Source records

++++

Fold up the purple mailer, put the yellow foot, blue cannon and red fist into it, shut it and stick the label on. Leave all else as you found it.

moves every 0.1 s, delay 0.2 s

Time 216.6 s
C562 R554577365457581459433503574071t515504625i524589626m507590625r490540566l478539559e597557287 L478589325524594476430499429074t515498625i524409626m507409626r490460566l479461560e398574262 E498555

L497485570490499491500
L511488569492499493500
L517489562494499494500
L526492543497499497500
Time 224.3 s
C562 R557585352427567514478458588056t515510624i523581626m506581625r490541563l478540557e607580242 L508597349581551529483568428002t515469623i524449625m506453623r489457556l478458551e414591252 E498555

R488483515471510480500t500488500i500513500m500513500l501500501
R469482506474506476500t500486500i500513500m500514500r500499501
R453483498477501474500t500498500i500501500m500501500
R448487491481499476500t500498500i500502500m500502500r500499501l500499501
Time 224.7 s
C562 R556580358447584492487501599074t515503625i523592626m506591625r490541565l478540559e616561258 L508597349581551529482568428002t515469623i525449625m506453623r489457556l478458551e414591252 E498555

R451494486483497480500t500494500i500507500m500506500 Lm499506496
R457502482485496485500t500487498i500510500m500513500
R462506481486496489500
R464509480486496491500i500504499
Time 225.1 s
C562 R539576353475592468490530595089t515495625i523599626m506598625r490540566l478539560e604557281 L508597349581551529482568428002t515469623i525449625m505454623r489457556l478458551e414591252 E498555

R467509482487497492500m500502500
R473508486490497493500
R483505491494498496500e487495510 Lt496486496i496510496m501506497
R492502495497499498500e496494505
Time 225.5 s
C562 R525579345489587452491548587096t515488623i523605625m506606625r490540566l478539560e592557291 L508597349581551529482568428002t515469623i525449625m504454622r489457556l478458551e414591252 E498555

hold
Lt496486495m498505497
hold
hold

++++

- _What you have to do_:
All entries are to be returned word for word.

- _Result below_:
Fold up the purple mailer, put the yellow foot, blue cannon and red fist into it, shut it and stick the label on. Leave all else as you found it.

moves every 0.1 s, delay 0.2 s

Time 216.6 s
C562 R554577365457581459433503574071t515504625i524589626m507590625r490540566l478539559e597557287 L478589325524594476430499429074t515498625i524409626m507409626r490460566l479461560e398574262 E498555

L497485570490499491500
L511488569492499493500
L517489562494499494500
L526492543497499497500
Time 224.3 s
C562 R557585352427567514478458588056t515510624i523581626m506581625r490541563l478540557e607580242 L508597349581551529483568428002t515469623i524449625m506453623r489457556l478458551e414591252 E498555

R488483515471510480500t500488500i500513500m500513500l501500501
R469482506474506476500t500486500i500513500m500514500r500499501
R453483498477501474500t500498500i500501500m500501500
R448487491481499476500t500498500i500502500m500502500r500499501l500499501
Time 224.7 s
C562 R556580358447584492487501599074t515503625i523592626m506591625r490541565l478540559e616561258 L508597349581551529482568428002t515469623i525449625m506453623r489457556l478458551e414591252 E498555

R451494486483497480500t500494500i500507500m500506500 Lm499506496
R457502482485496485500t500487498i500510500m500513500
R462506481486496489500
R464509480486496491500i500504499
Time 225.1 s
C562 R539576353475592468490530595089t515495625i523599626m506598625r490540566l478539560e604557281 L508597349581551529482568428002t515469623i525449625m505454623r489457556l478458551e414591252 E498555

R467509482487497492500m500502500
R473508486490497493500
R483505491494498496500e487495510 Lt496486496i496510496m501506497
R492502495497499498500e496494505
Time 225.5 s
C562 R525579345489587452491548587096t515488623i523605625m506606625r490540566l478539560e592557291 L508597349581551529482568428002t515469623i525449625m504454622r489457556l478458551e414591252 E498555

hold
Lt496486495m498505497
hold
hold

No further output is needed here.